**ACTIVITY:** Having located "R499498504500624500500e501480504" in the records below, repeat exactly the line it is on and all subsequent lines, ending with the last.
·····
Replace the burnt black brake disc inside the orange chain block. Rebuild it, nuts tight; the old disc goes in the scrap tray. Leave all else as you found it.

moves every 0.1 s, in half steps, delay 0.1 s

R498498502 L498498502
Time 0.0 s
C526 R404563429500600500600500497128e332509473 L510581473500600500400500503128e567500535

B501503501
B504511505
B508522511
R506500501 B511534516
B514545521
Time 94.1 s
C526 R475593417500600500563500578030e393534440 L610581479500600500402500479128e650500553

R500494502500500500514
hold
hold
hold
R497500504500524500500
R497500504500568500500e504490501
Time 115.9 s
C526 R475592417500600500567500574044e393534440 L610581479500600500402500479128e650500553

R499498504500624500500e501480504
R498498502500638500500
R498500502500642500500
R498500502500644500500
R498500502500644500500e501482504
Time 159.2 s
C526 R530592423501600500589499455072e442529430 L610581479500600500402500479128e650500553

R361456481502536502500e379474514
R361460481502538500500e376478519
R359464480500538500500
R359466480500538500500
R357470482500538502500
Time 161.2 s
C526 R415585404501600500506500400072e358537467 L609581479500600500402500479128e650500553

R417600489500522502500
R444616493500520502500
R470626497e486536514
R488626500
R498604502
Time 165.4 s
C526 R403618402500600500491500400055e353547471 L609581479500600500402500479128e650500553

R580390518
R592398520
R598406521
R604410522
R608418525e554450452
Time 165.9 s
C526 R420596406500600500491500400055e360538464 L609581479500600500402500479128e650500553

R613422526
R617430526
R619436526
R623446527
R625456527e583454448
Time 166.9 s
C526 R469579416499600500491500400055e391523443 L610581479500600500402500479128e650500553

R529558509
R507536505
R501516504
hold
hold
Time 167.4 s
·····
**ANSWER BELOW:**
R499498504500624500500e501480504
R498498502500638500500
R498500502500642500500
R498500502500644500500
R498500502500644500500e501482504
Time 159.2 s
C526 R530592423501600500589499455072e442529430 L610581479500600500402500479128e650500553

R361456481502536502500e379474514
R361460481502538500500e376478519
R359464480500538500500
R359466480500538500500
R357470482500538502500
Time 161.2 s
C526 R415585404501600500506500400072e358537467 L609581479500600500402500479128e650500553

R417600489500522502500
R444616493500520502500
R470626497e486536514
R488626500
R498604502
Time 165.4 s
C526 R403618402500600500491500400055e353547471 L609581479500600500402500479128e650500553

R580390518
R592398520
R598406521
R604410522
R608418525e554450452
Time 165.9 s
C526 R420596406500600500491500400055e360538464 L609581479500600500402500479128e650500553

R613422526
R617430526
R619436526
R623446527
R625456527e583454448
Time 166.9 s
C526 R469579416499600500491500400055e391523443 L610581479500600500402500479128e650500553

R529558509
R507536505
R501516504
hold
hold
Time 167.4 s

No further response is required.